О пользе личной и коллективной гигиены информационной безопасности

24 апреля 2017
12

На одной недавней ИТ-конференции представитель крупного российского ИБ-вендора начал доклад с привычного запугивания аудитории: экспоненциальный рост угроз ИБ, самовоспроизводящиеся и саморассылающиеся зловреды, три-четыре новые зловредные программы каждую секунду, APTs’ы (целевые атаки), шифровальщики-вымогатели, неизвестные уязвимости в Adobe Reader, IE… И самая главная угроза — всемогущие хакеры, изменившие своей творческой натуре, в прежние благословенные годы стремившиеся единственно к самовыражению, а с некоторых пор возжелавшие капитализировать свои знания и тоже ездить в элитных автомобилях. Тихий ужас, в общем... 

И что этому можно противопоставить? Допустим, специализированный продукт, анализирующий входящий трафик, включая электронную почту и вложения в письма, предварительно запускающий сомнительные вложения или файлы в т.н. «песочнице», то есть в специально созданной, изолированной от корпоративного пространства виртуальной среде, с целью проверки на наличие зловредов. 

Но, с одной стороны, возникает вопрос цены продукта, экономической оправданности вложений. Если бизнес крупный – пожалуй, да, вложения оправданы, а если небольшой или даже средний – скорее, нет. А с другой стороны,  дело даже не в цене, как оказывается, а в сомнительной эффективности самого крутого и продвинутого продукта, способного анализировать все и вся, в условиях, когда на ресепшене сидит обыкновенная, совершенно непродвинутая в плане ИБ секретарша. И вот секретарше приходит на электронную почту письмецо с вложением, озаглавленное, допустим,  как «пересмотр зарплат административного департамента на текущий год». Секретарша, разумеется, открывает вложение и готово, зловред — внутри периметра, дальше, что называется, — дело техники. 

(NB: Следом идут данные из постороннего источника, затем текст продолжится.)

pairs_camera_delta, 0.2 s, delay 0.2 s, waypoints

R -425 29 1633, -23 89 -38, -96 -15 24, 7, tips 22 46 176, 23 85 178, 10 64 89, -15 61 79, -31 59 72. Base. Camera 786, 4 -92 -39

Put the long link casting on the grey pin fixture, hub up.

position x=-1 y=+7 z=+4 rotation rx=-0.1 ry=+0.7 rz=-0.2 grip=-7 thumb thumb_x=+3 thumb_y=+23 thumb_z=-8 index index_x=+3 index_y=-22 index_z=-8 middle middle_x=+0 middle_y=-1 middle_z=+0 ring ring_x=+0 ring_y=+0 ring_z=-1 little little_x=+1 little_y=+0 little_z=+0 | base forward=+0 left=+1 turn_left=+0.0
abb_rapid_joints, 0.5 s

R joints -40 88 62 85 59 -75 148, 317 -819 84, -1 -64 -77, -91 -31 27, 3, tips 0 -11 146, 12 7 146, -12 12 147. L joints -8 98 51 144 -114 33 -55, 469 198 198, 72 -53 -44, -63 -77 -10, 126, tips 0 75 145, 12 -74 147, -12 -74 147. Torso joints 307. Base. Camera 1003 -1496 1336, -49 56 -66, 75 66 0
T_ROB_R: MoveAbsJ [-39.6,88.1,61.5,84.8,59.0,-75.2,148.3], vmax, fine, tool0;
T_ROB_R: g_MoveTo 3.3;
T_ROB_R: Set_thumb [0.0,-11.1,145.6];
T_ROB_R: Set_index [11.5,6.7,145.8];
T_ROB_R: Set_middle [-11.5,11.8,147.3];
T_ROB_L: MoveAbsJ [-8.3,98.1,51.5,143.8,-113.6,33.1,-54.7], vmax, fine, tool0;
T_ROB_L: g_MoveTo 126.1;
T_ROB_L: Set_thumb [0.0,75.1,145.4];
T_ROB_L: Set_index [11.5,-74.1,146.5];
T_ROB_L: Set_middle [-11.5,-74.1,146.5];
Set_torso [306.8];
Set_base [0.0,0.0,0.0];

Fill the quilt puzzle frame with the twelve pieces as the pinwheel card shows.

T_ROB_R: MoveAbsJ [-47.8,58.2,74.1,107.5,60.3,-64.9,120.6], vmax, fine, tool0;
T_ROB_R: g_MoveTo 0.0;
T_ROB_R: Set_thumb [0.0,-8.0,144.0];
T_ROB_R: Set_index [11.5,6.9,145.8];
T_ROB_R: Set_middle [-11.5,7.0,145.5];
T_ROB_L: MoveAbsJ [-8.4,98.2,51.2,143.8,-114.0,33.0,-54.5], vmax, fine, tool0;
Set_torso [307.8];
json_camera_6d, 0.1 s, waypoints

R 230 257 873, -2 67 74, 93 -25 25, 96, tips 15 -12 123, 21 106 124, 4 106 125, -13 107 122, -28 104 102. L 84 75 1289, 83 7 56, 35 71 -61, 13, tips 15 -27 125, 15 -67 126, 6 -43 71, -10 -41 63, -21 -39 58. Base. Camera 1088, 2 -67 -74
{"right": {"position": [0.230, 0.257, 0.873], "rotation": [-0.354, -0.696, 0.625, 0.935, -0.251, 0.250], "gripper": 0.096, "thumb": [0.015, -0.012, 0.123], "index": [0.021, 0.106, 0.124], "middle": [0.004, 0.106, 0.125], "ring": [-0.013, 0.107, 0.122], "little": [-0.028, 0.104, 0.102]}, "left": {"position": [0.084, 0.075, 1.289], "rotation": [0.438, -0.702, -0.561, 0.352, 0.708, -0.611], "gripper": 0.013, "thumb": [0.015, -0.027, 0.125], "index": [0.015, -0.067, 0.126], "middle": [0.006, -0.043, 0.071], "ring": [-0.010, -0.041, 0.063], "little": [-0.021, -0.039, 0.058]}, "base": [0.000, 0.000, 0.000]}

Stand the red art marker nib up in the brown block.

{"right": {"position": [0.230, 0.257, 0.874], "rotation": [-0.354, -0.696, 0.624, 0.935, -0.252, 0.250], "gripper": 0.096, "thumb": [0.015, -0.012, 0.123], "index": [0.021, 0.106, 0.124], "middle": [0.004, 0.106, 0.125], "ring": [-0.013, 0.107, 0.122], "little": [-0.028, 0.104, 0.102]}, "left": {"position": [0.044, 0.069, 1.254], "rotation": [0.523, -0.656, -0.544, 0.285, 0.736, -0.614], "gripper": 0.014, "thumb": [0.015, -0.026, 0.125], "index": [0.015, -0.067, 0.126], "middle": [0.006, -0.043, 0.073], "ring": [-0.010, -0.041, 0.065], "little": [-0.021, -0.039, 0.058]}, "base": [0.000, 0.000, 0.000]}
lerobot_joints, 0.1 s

Возникает вопрос — что делать в этой ситуации? Как один из вариантов ответа — регулярно деликатно «вбивать» ей и другим сотрудникам на офисной передовой правила ИБ в голову. Например, проводить ежедневный инструктаж — коротко, по громкой связи, как в метро – «граждане пассажиры, выходя из вагона, не забывайте свои вещи». Регулярно собирать всех сотрудников на ИБ-ликбез, который проводят либо специалисты собственного отдела по ИБ, либо званые специалисты. Причем хорошо было бы, чтобы время от времени до таких собраний снисходило руководство, что продемонстрировало бы подчиненным важность проблемы. 

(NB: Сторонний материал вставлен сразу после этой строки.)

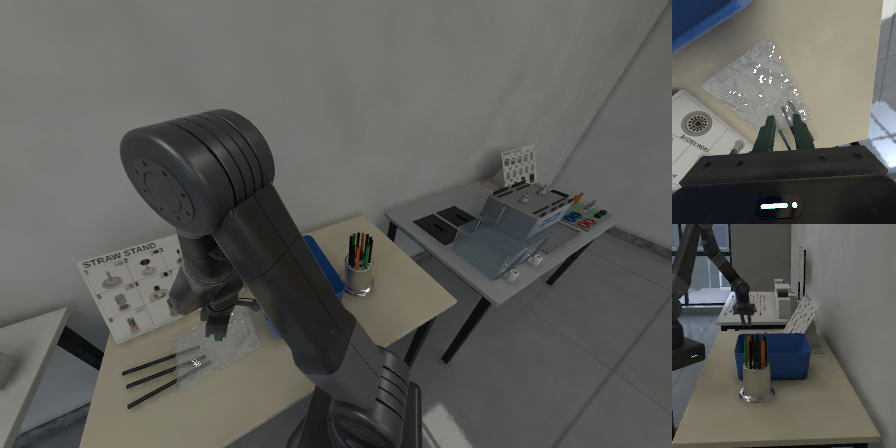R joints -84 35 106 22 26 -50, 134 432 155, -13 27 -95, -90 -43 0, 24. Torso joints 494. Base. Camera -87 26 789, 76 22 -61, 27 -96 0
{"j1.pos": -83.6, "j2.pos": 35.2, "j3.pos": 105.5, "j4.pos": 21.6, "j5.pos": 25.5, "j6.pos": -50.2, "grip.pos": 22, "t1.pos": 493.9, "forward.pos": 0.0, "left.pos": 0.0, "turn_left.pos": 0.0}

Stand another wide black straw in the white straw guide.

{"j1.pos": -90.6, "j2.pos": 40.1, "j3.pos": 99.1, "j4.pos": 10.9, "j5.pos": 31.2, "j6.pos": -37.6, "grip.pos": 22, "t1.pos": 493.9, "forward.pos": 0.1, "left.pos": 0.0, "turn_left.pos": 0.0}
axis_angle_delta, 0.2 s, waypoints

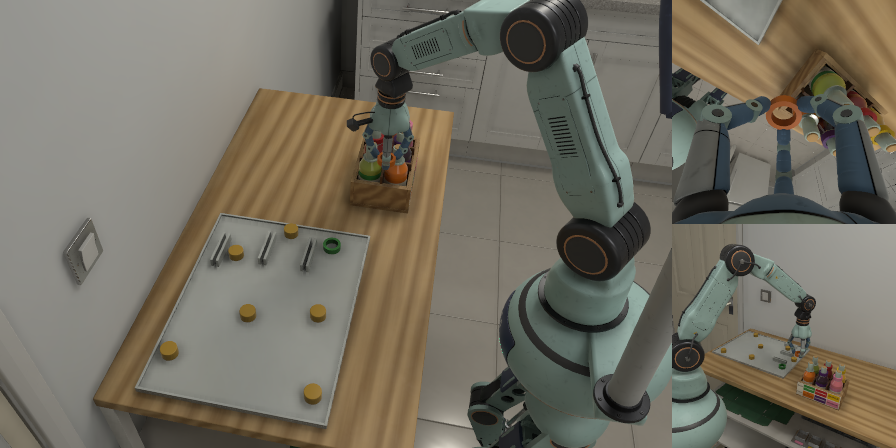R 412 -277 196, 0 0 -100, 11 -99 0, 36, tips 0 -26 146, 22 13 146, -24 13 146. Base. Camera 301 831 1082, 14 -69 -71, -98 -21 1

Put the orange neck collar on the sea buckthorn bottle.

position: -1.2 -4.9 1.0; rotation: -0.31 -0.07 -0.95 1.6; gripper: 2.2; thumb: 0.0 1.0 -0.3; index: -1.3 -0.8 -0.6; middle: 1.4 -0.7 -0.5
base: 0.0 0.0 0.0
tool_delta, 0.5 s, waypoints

Так, например, в плане использования личных мобильных устройств — это одна из самых актуальных уязвимостей на сегодня, с точки зрения утечки корпоративной информации — именно высший менеджмент компании является слабым звеном. На вопрос о соблюдении им требований ИБ обычно любой директор по ИТ почти всегда отвечает пожиманием плеч – мол, а что можно с этим поделать? Он же топ… А станет ли соблюдать ИБ рядовой сотрудник, если топ ее показательно игнорирует?  Ведь рядовой сотрудник может все интерпретировать в свою пользу, и в результате скорее просто имитировать соблюдение ИБ, чем на деле соблюдать. И вот мы уже вместо одной точки уязвимости — мобильного топ-руководителя, имеем десятки, сотни уязвимостей в виде личных мобильных устройств сотрудников.

И хотя на бумаге все будет прекрасно — утвержденная корпоративная стратегия ИБ, нормы и регламенты использования личных мобильных устройств, даже корпоративные устройства у большинства сотрудников, но на практике все это, увы, граничит с фикцией. 

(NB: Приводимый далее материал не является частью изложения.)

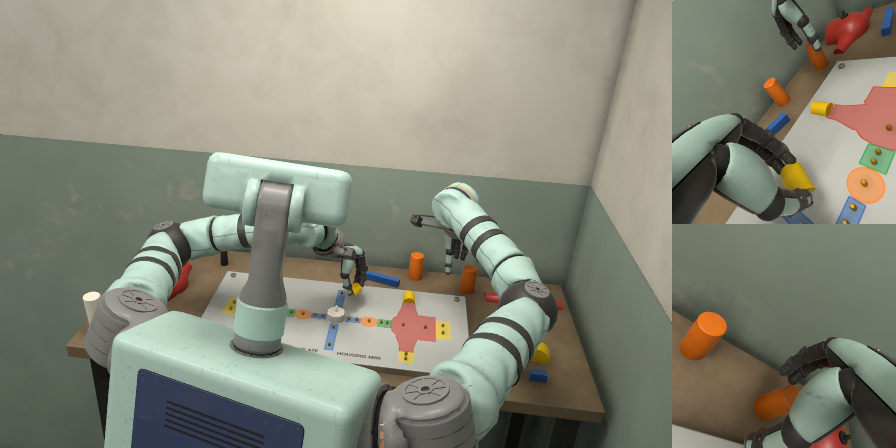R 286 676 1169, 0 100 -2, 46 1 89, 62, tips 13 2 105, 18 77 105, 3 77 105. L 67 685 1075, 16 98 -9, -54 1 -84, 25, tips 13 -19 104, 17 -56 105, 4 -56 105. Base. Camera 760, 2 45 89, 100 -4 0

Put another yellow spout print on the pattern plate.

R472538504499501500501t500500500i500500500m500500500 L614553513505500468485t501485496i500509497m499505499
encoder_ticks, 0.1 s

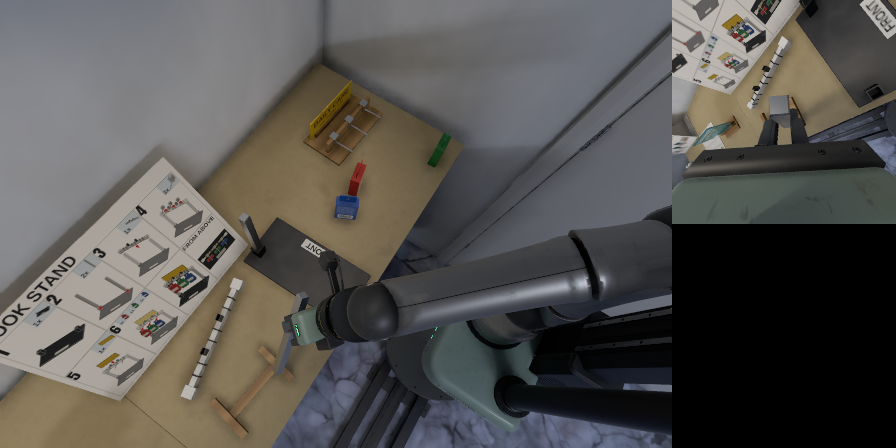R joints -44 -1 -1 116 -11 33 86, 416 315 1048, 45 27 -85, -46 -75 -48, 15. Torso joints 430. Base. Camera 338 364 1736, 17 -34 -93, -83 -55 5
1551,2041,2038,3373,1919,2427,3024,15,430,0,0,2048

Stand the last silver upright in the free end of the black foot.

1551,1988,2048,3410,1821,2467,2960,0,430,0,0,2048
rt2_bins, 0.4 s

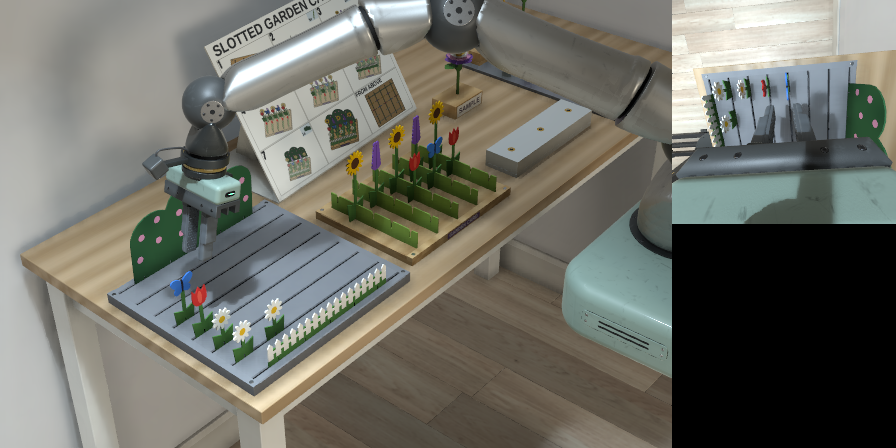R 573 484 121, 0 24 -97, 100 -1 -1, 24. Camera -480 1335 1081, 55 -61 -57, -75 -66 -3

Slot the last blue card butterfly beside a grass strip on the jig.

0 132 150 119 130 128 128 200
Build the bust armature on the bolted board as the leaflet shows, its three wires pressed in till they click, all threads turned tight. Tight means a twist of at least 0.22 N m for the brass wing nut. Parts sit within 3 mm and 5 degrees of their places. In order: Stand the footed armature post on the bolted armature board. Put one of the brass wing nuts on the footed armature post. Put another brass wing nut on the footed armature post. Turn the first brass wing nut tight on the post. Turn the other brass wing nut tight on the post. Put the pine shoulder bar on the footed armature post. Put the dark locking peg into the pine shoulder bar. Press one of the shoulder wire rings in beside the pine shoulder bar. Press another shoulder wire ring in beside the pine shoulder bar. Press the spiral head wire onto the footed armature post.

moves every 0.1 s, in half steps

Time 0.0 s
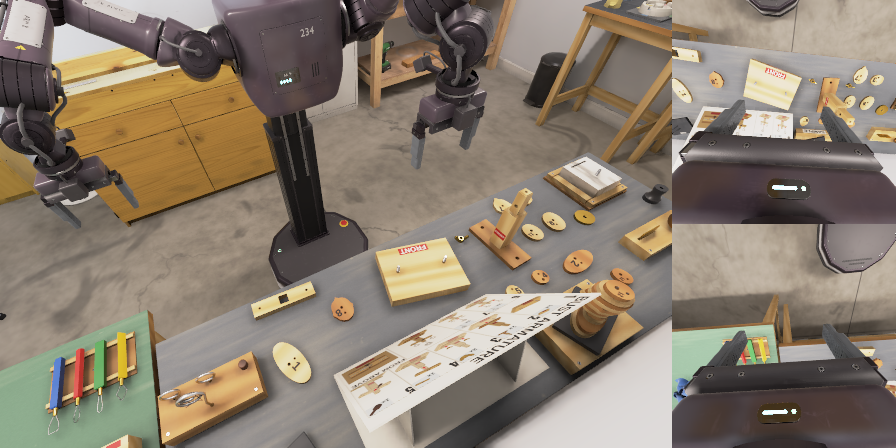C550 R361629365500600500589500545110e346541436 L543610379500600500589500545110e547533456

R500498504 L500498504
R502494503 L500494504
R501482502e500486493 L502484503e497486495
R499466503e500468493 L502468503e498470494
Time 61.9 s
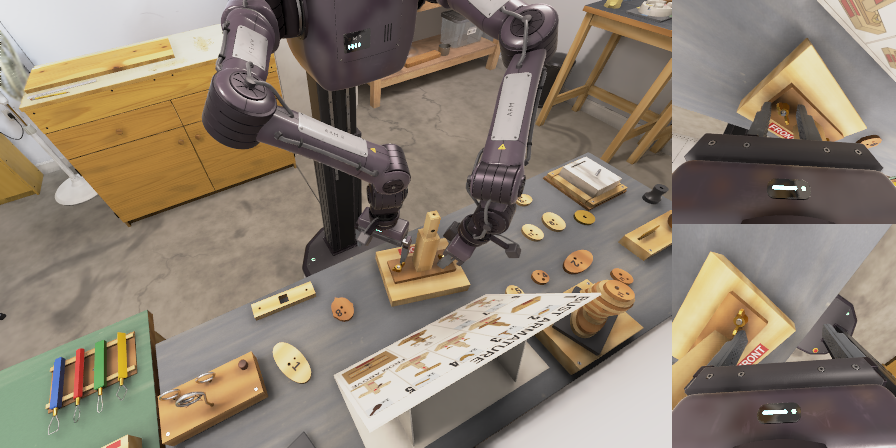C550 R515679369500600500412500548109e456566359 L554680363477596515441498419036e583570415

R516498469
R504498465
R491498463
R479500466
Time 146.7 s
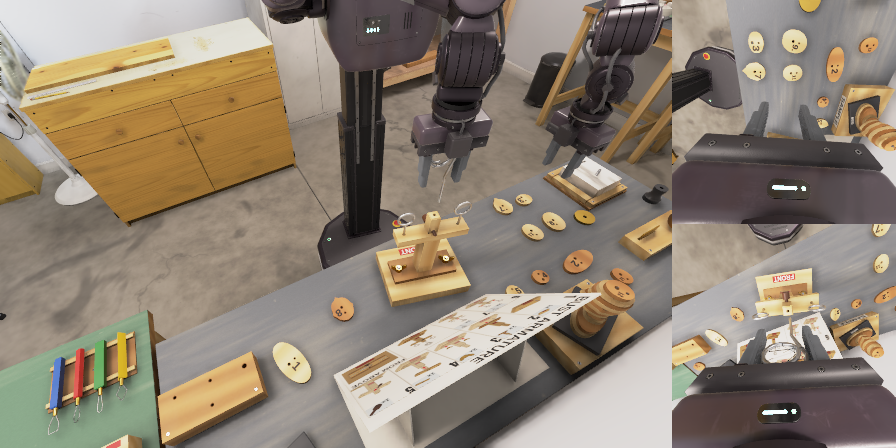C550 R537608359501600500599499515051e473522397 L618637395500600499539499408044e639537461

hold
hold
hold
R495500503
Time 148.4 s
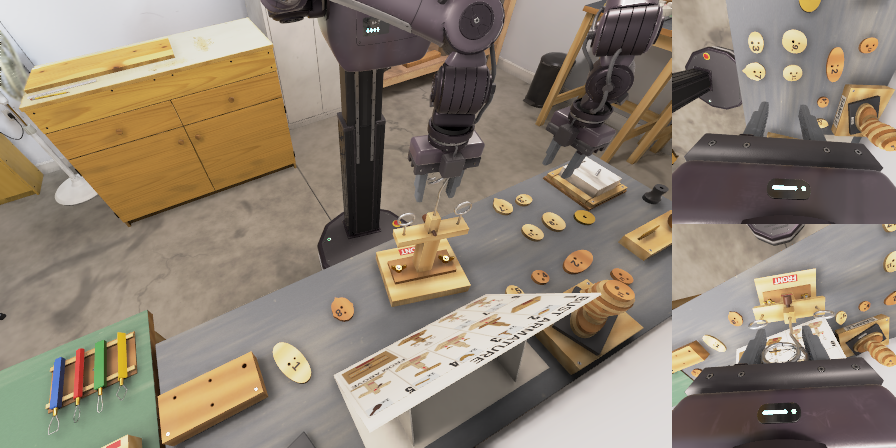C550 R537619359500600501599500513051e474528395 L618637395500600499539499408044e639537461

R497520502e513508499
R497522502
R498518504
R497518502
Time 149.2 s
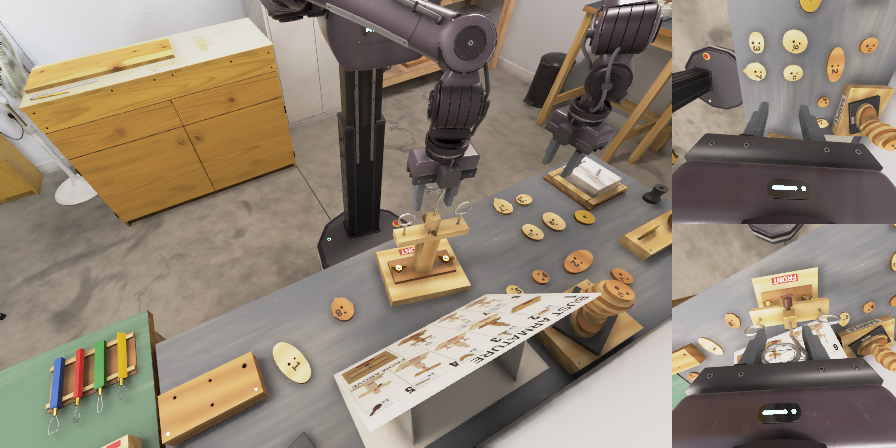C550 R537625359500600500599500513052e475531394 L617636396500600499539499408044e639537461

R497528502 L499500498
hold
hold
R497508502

Вот почему, имхо, так важно соблюдать личную гигиену ИБ как руководству компании, так и всем сотрудникам. И начинать нужно с самых простых действий. Они будут эффективны как сами по себе, и сделают эффективнее использование, в том числе продвинутых ИБ-инструментов. 

А что вы думаете по этому поводу? С чего, на ваш взгляд, должно начинаться соблюдение мер ИБ в компании?


5108
Поделиться
Коментарии: 12

Комментировать могут только авторизованные пользователи.
Предлагаем Вам в систему или зарегистрироваться.

  • Виктор Федько
    Рейтинг: 217
    АО МПО им.И.Румянцева
    Зам. начальника управления информационных технологий
    25.04.2017 08:34

    Секретарша, разумеется, открывает вложение и готово, зловред — внутри периметра, дальше, что называется, — дело техники.

    Знакомая ситуация. Регулярно такое поступает в виде подобных писем-шифровальщиков. Борьба обычными средствами не помогает - бесполезно, только человеческий фактор и внимательность. Провозгласили принцип - если письмо хоть чем-то подозрительно, удалять не открывая. Лучше удалить 10 нужных и важных, чем пропустить одно ненужное. и принцип работает - за год ни одного промаха ( тьфу, тьфу, тьфу :) ).

    С топ-менеджментом бороться очень просто - никакого доступа никуда с личных гаджетов. С казенных - тоже вне периметра. Ставится только почтовый клиент по приему рабочей почты. Все остальное - на работе. И действует !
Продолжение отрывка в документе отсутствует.